Crackling with action and filled with unforgettable characters, The Plotters is a deeply entertaining thriller that soars with the soul, wit, and lyricism of real literary craft.
I RECEIVED A DRC FROM THE PUBLISHER VIA NETGALLEY. THANK YOU.
My Review: Oh, you're gonna love this:
As if it wasn’t ironic enough that the country’s top assassination provider was brazenly running his business in a building owned by an international insurance company; the same assassination provider was also simultaneously managing a bodyguard firm and a security firm. But just as a vaccine company facing bankruptcy will ultimately survive not by making the world's greatest vaccine but, rather, the world's worst virus, so, too, did bodyguard and security firms need the world's most evil terrorists in order to prosper, not the greatest security experts. That was capitalism, Hanja understood how the world could curl around and bite its own tail like the uroboros serpent. And he knew how to translate that into business and extract the maximum revenue. There was no better business model than owning both the virus and the vaccine. With one hand you parceled out fear and instability, and with the other you guaranteed safety and peace. A business like that would never go under.
–and–
“People think villains like me are going to hell. But that’s not true. Villains are already in hell. Living every moment in darkness without so much as a single ray of light in your heart, that’s hell. Shivering in terror, wondering when you’ll become a target when the assassins will appear. True hell is living in a constant state of fear without even knowing that you’re in hell.”

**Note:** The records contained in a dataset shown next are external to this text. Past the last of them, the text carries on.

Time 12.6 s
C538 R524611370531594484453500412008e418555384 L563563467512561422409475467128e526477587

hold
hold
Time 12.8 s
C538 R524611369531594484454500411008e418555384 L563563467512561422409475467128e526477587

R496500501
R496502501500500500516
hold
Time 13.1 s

Witty, trenchant, and true. I would go so far as to say tendentious. The wonder of meeting Reseng is that his existence is so extreme, committing murders for a living, and yet so extremely simple. Show up at this place at that time and do your job...kill. Like working at a meat-packing plant or a fish cannery. People aren't in any significant way more important than cattle or catfish. In this hypercapitalist alt-Seoul, there's little enough difference paid to any even notional difference between them, when it comes to one of the Plotters making a meticulous and scrupulously untraceable plan to off the person they're being paid to murder.
Make no mistake, these are murders, and they are violent. Author Kim does not stint on the violence. What makes it different from all those ghastly Stieg Larsson clones is that it's not sexual violence. There's a modicum of sex, and even a brief interlude where Reseng, having gotten himself in the crosshairs of nasty competing assassins because his boss (and sole parent figure since he was orphaned) is getting shoved out of the business, explores domesticity. It's...bizarre. To him as well, which is why it doesn't last.

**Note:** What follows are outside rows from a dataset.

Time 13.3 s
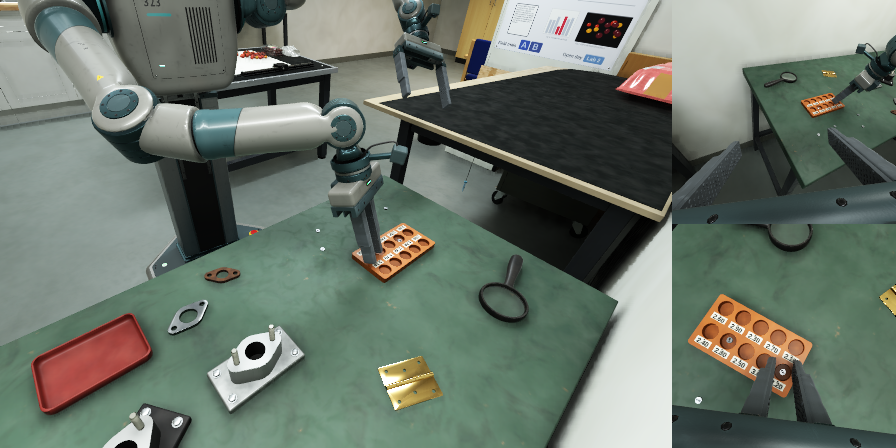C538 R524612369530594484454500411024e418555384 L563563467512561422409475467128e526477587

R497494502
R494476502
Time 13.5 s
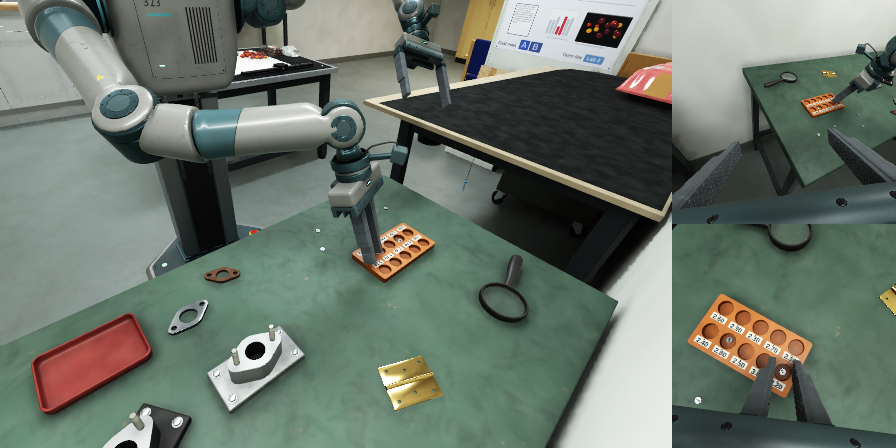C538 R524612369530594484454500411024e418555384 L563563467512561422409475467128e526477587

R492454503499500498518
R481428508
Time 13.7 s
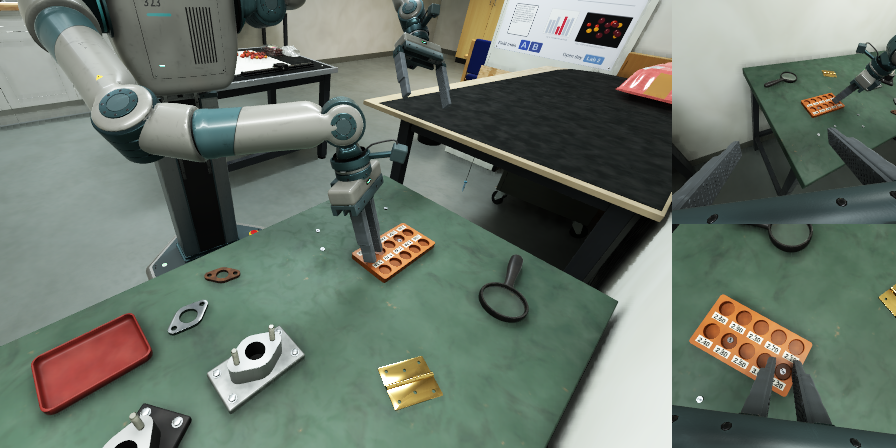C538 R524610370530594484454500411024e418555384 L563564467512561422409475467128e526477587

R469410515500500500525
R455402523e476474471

The whole novel unfolds at the strangest pace. If you've watched Squid Game or Parasite, you'll see it here: the off-kilter way pacing is handled for us calibrated to US norms. It serves the plot in all of these cases, and it makes this story's universe really *feel* genuine, lived-in, and solid. I think that's a major plus compared to most of the violent thrillers I've read.

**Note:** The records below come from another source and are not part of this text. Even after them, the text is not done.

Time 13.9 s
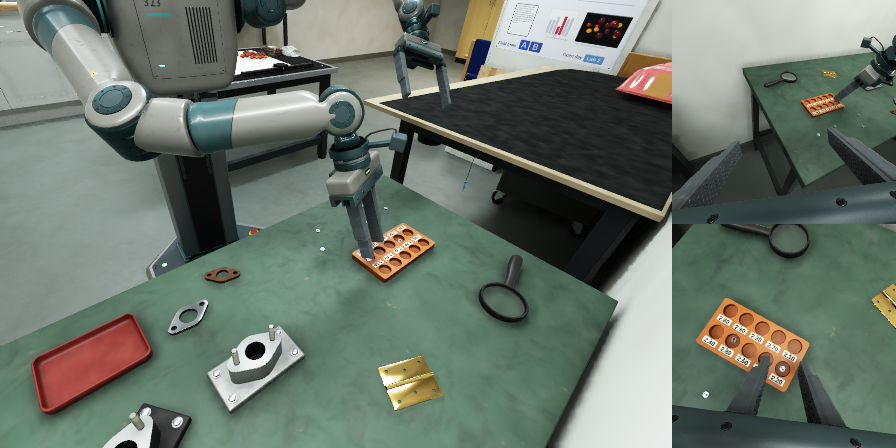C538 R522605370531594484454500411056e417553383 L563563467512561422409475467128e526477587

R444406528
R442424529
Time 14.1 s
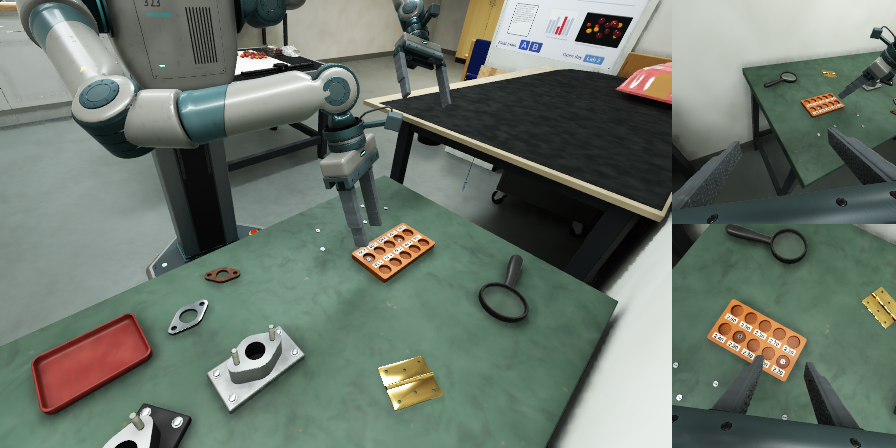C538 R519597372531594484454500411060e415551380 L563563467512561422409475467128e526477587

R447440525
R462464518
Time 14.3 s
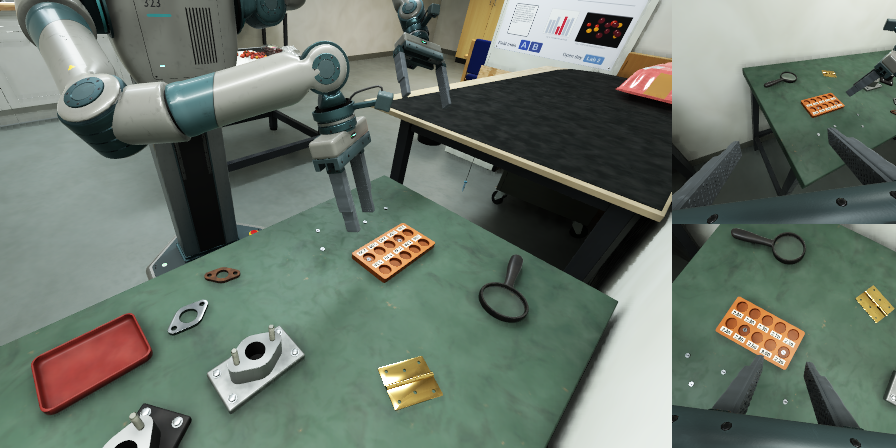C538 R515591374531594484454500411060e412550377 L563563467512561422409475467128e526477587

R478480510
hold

What caused me to give the read four stars in place of another half was, in fact, the mismatch between the violence of Reseng's profession, his philosophical musings about it (I chose one illustrating what I'm talking about above), and the cool remove of his actions and reactions. These things don't work together as well as it seems to me others believe they do. It's like watching a Godard film with a boy you want to bonk and then not getting any after you've invested unrecoverable hours trying to figure out what the hell is going on.